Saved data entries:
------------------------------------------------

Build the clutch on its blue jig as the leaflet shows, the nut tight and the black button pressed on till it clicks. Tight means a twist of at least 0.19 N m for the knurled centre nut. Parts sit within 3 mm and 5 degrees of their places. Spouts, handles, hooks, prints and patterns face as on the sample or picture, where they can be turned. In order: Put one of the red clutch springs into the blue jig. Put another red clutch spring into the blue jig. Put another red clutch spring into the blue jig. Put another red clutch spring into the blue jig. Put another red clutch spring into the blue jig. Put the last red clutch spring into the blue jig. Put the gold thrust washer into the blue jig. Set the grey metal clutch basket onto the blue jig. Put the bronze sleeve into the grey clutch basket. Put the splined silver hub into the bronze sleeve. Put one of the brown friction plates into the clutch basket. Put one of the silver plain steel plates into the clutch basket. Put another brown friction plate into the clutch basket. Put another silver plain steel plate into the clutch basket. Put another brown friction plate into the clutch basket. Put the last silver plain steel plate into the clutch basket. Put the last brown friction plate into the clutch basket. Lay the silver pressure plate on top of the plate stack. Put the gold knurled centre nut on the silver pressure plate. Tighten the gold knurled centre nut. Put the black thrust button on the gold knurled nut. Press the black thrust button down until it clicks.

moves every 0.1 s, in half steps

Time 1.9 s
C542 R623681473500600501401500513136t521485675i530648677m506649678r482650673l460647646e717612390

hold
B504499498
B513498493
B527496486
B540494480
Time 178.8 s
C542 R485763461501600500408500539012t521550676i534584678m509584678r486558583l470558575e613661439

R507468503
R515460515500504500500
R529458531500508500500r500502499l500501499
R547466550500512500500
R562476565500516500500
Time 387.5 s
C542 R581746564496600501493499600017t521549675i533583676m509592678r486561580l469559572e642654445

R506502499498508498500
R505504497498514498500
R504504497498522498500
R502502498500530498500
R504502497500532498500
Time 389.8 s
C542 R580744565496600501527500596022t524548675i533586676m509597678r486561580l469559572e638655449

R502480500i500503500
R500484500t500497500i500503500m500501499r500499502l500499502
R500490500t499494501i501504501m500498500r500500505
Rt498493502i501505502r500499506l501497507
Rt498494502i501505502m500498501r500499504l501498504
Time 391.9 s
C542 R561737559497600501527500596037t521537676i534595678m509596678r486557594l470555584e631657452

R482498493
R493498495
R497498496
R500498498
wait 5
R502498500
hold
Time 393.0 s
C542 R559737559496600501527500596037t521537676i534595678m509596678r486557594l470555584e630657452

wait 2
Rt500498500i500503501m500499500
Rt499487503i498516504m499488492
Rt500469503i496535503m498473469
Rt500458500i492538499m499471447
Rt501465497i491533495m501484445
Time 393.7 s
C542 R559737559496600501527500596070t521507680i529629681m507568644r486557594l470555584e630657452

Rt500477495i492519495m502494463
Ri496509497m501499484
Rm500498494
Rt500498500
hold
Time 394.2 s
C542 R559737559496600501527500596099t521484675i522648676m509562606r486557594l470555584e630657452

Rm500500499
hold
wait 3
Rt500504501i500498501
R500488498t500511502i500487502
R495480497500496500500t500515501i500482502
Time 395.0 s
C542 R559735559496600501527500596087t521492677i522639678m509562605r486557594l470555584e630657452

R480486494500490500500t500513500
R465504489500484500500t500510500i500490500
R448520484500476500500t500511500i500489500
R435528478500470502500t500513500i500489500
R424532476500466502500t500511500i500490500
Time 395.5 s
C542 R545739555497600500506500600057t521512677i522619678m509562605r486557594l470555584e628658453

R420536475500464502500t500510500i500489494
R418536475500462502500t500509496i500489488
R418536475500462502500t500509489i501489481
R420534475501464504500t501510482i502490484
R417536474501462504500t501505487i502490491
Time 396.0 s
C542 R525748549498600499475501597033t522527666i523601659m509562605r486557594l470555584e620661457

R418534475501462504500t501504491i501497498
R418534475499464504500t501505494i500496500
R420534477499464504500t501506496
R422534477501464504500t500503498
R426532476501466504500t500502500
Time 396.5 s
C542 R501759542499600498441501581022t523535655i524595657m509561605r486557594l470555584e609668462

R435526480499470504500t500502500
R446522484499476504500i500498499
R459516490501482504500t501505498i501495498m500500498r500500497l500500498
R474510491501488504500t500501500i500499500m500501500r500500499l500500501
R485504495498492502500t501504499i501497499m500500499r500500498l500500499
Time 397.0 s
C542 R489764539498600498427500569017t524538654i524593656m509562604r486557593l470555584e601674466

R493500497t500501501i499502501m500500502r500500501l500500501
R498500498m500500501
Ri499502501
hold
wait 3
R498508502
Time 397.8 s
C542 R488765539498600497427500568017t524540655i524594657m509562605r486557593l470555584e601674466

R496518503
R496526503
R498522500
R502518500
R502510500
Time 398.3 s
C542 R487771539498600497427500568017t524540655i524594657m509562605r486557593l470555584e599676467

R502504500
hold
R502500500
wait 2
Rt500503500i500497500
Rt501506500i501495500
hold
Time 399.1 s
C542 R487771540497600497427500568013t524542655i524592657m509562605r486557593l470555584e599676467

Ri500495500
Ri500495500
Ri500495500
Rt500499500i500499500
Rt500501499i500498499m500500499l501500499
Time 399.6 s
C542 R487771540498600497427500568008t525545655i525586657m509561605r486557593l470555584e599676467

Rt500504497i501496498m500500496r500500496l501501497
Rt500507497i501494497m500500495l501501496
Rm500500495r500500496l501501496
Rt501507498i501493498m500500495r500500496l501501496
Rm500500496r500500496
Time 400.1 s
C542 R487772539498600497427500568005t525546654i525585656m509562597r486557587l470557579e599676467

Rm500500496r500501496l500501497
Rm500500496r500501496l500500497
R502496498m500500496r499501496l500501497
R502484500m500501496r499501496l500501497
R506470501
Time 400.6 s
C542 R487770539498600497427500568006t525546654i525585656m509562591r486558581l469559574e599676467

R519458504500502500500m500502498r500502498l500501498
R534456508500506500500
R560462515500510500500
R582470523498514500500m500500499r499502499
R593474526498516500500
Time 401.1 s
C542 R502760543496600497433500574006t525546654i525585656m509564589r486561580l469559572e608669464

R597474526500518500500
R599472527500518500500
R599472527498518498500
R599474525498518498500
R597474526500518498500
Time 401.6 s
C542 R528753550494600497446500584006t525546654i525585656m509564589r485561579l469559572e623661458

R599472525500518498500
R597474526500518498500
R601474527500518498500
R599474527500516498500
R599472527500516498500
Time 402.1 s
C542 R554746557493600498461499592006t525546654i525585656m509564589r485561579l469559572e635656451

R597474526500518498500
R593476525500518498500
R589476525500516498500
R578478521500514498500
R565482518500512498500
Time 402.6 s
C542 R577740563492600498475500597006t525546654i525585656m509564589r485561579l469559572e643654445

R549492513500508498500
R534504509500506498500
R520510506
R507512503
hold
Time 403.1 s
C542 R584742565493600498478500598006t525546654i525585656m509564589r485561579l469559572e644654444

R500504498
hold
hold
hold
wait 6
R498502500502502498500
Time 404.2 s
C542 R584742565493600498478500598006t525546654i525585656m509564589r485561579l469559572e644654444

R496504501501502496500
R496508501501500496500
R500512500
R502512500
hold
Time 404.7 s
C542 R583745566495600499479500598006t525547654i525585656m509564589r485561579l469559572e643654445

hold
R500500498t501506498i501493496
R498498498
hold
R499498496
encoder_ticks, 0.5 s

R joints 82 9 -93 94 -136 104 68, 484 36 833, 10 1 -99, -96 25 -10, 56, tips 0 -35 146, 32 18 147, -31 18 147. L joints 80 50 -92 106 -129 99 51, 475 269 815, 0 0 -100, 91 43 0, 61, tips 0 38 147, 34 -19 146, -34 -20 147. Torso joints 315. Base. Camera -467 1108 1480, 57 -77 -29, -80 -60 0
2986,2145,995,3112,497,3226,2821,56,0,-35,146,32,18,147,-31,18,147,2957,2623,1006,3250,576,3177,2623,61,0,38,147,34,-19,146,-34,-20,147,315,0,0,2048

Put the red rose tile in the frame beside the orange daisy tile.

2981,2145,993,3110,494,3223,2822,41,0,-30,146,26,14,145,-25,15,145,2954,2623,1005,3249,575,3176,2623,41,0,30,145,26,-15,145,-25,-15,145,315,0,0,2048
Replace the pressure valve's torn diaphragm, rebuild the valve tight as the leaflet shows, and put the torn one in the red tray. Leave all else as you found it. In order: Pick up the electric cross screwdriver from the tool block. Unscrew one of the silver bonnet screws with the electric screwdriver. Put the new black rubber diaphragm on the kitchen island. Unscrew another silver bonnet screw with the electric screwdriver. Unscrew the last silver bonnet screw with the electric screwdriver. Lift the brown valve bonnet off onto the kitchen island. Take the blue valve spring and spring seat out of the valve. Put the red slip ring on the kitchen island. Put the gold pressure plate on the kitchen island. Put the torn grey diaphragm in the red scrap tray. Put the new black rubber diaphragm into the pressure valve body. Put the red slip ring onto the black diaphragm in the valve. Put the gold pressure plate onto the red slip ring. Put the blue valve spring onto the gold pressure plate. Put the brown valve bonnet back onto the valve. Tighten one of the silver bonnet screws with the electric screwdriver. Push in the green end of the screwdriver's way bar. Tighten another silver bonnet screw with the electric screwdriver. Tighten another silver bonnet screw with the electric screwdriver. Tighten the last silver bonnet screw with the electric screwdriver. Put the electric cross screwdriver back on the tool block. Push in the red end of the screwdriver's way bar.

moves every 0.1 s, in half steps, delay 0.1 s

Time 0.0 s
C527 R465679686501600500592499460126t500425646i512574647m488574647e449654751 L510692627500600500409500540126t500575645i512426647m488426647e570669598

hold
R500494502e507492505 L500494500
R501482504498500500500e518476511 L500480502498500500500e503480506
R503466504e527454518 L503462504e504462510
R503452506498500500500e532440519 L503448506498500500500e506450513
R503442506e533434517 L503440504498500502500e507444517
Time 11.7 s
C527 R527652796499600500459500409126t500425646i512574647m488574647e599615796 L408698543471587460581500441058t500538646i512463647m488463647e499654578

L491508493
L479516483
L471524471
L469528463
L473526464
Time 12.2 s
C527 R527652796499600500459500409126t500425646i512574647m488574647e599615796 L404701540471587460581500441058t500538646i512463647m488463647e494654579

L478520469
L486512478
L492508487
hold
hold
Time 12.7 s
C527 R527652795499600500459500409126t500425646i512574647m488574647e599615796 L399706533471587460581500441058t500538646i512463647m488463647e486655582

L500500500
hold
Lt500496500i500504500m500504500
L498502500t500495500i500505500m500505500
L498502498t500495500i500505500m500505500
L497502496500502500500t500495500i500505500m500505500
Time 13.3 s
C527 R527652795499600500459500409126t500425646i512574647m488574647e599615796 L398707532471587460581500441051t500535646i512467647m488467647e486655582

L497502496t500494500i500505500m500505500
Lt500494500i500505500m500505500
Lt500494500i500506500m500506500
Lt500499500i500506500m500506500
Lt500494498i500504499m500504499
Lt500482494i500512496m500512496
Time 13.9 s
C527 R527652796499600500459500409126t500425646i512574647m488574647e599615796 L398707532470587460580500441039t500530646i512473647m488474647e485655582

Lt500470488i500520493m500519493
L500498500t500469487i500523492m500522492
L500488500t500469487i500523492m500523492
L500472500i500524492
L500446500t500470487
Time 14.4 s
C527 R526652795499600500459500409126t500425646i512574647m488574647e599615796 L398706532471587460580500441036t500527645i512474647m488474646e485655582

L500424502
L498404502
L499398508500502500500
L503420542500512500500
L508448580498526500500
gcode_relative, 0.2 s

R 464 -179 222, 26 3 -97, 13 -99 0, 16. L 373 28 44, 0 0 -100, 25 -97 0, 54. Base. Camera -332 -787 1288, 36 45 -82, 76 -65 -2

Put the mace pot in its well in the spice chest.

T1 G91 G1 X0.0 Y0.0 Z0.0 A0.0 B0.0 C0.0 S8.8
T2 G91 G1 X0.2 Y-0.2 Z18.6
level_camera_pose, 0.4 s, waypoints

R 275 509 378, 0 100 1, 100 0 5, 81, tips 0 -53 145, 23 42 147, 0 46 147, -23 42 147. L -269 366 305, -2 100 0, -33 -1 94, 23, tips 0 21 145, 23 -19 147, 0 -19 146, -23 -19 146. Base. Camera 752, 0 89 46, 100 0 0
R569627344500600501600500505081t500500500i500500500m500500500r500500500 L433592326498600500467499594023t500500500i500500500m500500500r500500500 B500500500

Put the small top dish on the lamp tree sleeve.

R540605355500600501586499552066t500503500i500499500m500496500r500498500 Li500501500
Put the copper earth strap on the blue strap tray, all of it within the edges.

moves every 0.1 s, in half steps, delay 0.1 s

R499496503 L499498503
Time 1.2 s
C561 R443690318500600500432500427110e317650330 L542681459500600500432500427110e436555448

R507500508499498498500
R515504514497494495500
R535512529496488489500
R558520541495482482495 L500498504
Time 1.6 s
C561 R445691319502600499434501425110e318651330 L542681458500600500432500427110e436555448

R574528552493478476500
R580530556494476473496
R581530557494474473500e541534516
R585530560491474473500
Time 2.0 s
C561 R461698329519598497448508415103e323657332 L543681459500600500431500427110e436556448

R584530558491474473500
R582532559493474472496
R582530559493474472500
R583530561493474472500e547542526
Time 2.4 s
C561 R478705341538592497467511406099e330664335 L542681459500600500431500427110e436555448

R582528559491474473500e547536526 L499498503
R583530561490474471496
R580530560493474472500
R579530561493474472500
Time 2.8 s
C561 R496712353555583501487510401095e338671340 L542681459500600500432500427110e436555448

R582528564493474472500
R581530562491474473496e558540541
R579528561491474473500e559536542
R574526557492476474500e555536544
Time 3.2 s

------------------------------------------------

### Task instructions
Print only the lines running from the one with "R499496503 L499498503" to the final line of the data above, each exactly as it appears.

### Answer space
R499496503 L499498503
Time 1.2 s
C561 R443690318500600500432500427110e317650330 L542681459500600500432500427110e436555448

R507500508499498498500
R515504514497494495500
R535512529496488489500
R558520541495482482495 L500498504
Time 1.6 s
C561 R445691319502600499434501425110e318651330 L542681458500600500432500427110e436555448

R574528552493478476500
R580530556494476473496
R581530557494474473500e541534516
R585530560491474473500
Time 2.0 s
C561 R461698329519598497448508415103e323657332 L543681459500600500431500427110e436556448

R584530558491474473500
R582532559493474472496
R582530559493474472500
R583530561493474472500e547542526
Time 2.4 s
C561 R478705341538592497467511406099e330664335 L542681459500600500431500427110e436555448

R582528559491474473500e547536526 L499498503
R583530561490474471496
R580530560493474472500
R579530561493474472500
Time 2.8 s
C561 R496712353555583501487510401095e338671340 L542681459500600500432500427110e436555448

R582528564493474472500
R581530562491474473496e558540541
R579528561491474473500e559536542
R574526557492476474500e555536544
Time 3.2 s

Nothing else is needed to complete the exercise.